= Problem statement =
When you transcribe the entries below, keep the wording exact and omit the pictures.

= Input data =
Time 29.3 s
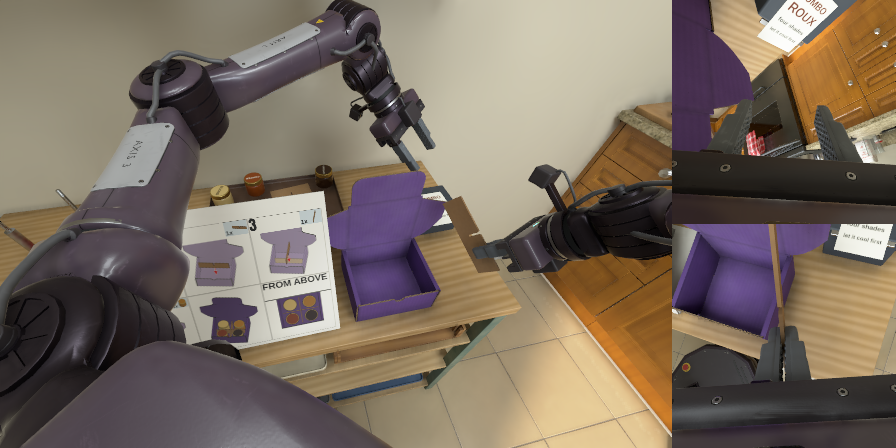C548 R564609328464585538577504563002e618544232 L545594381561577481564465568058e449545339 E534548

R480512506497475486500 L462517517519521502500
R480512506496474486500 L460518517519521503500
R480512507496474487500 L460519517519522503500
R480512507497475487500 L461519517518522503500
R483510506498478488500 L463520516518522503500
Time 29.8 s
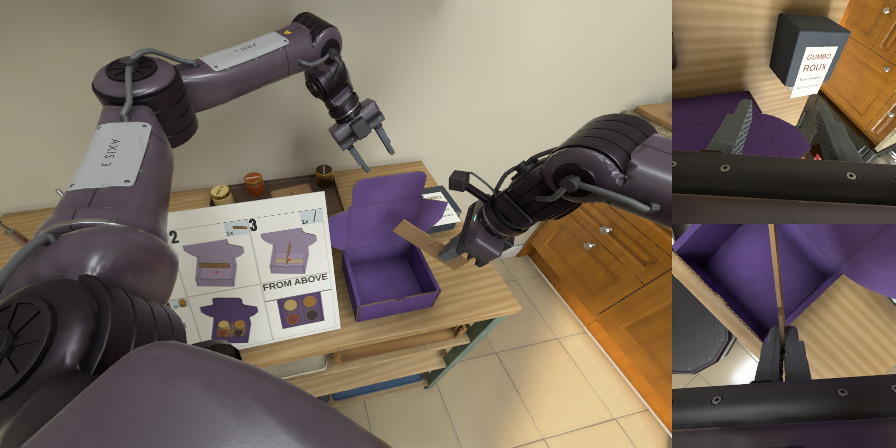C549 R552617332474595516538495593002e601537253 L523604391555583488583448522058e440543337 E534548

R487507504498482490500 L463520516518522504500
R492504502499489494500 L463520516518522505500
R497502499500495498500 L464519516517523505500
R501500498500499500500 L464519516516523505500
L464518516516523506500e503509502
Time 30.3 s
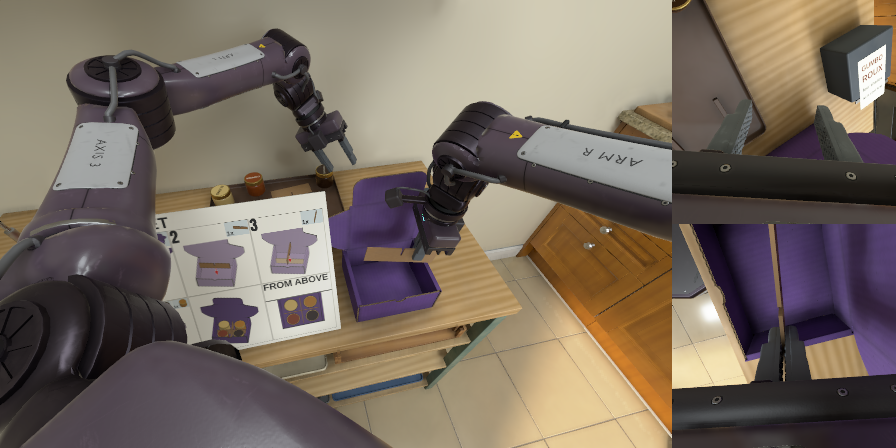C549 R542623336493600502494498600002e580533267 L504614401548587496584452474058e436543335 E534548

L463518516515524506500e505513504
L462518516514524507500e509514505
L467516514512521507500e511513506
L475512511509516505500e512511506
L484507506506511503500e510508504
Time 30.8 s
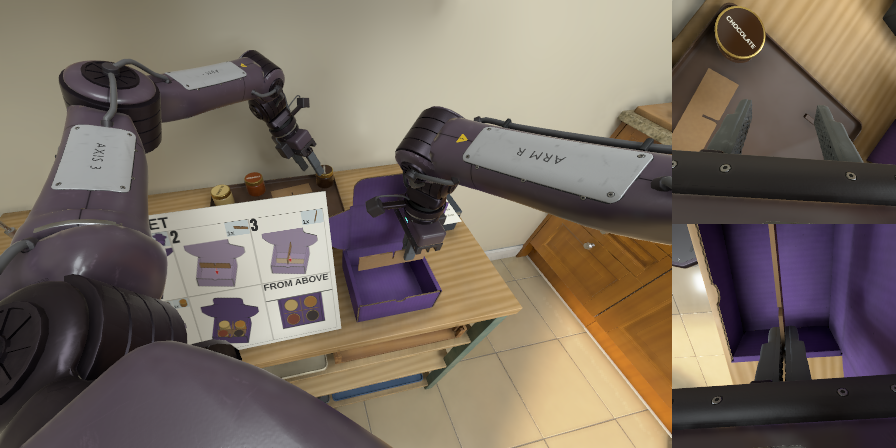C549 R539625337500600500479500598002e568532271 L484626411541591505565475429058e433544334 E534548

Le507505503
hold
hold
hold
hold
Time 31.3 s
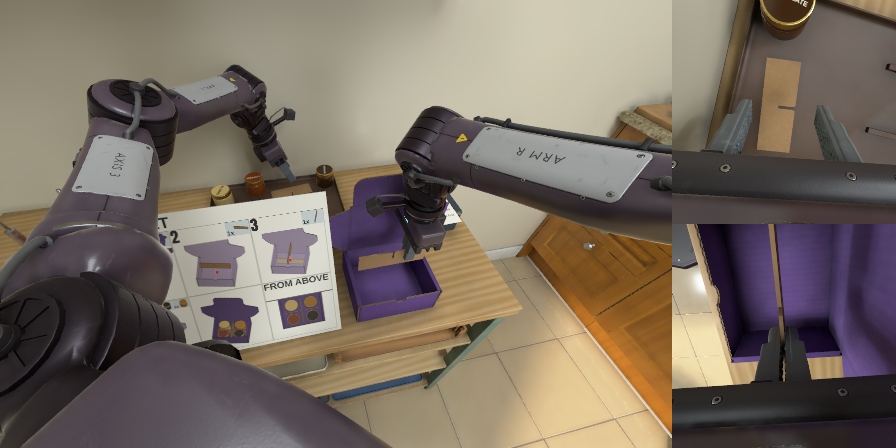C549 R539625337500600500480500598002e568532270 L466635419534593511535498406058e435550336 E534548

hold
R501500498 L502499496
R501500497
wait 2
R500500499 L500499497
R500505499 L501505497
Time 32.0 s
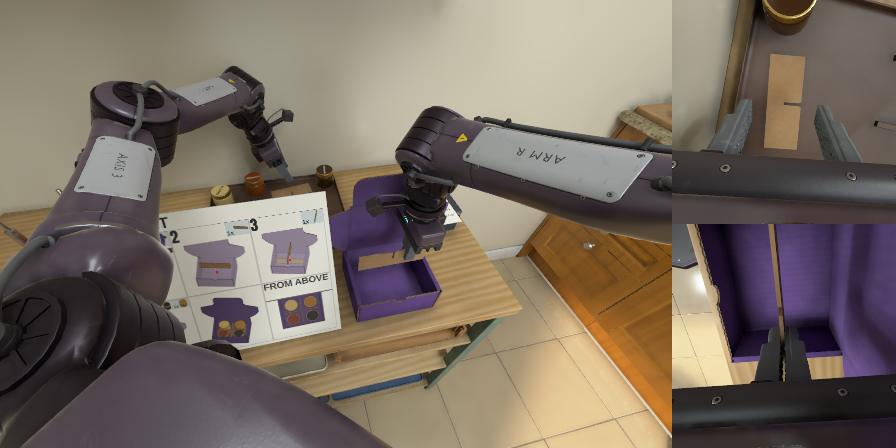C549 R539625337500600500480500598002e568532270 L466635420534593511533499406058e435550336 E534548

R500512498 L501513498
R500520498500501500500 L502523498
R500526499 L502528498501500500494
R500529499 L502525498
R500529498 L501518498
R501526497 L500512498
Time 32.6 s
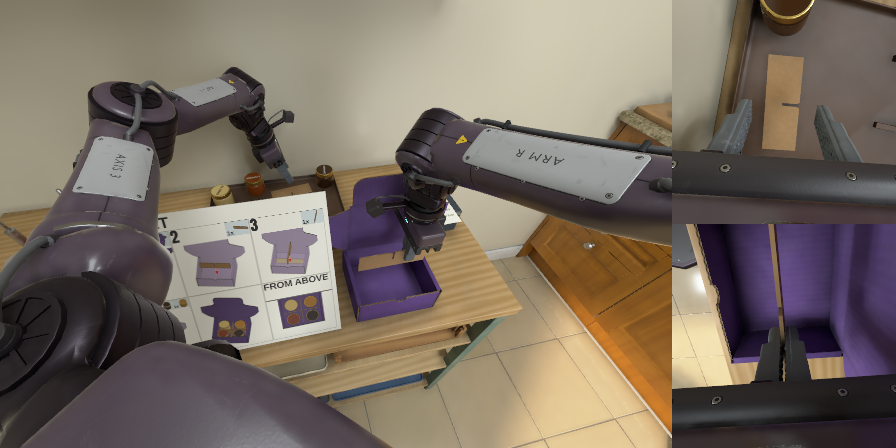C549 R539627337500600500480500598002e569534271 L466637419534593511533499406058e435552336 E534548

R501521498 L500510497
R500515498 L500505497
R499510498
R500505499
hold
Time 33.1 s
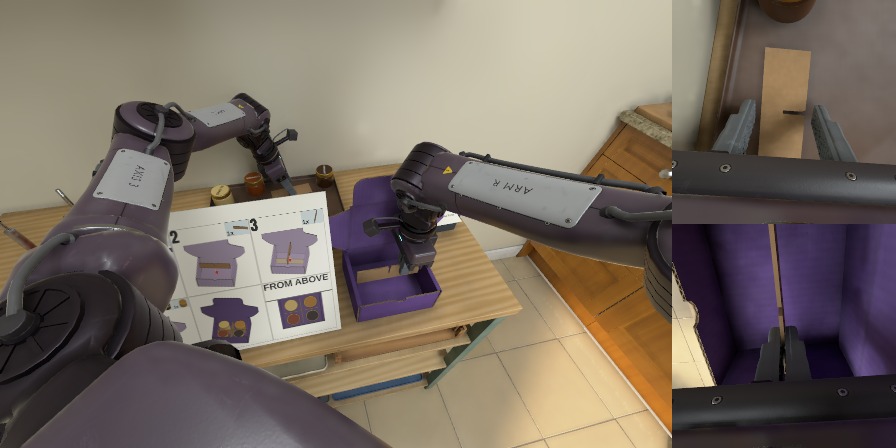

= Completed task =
Time 29.3 s
C548 R564609328464585538577504563002e618544232 L545594381561577481564465568058e449545339 E534548

R480512506497475486500 L462517517519521502500
R480512506496474486500 L460518517519521503500
R480512507496474487500 L460519517519522503500
R480512507497475487500 L461519517518522503500
R483510506498478488500 L463520516518522503500
Time 29.8 s
C549 R552617332474595516538495593002e601537253 L523604391555583488583448522058e440543337 E534548

R487507504498482490500 L463520516518522504500
R492504502499489494500 L463520516518522505500
R497502499500495498500 L464519516517523505500
R501500498500499500500 L464519516516523505500
L464518516516523506500e503509502
Time 30.3 s
C549 R542623336493600502494498600002e580533267 L504614401548587496584452474058e436543335 E534548

L463518516515524506500e505513504
L462518516514524507500e509514505
L467516514512521507500e511513506
L475512511509516505500e512511506
L484507506506511503500e510508504
Time 30.8 s
C549 R539625337500600500479500598002e568532271 L484626411541591505565475429058e433544334 E534548

Le507505503
hold
hold
hold
hold
Time 31.3 s
C549 R539625337500600500480500598002e568532270 L466635419534593511535498406058e435550336 E534548

hold
R501500498 L502499496
R501500497
wait 2
R500500499 L500499497
R500505499 L501505497
Time 32.0 s
C549 R539625337500600500480500598002e568532270 L466635420534593511533499406058e435550336 E534548

R500512498 L501513498
R500520498500501500500 L502523498
R500526499 L502528498501500500494
R500529499 L502525498
R500529498 L501518498
R501526497 L500512498
Time 32.6 s
C549 R539627337500600500480500598002e569534271 L466637419534593511533499406058e435552336 E534548

R501521498 L500510497
R500515498 L500505497
R499510498
R500505499
hold
Time 33.1 s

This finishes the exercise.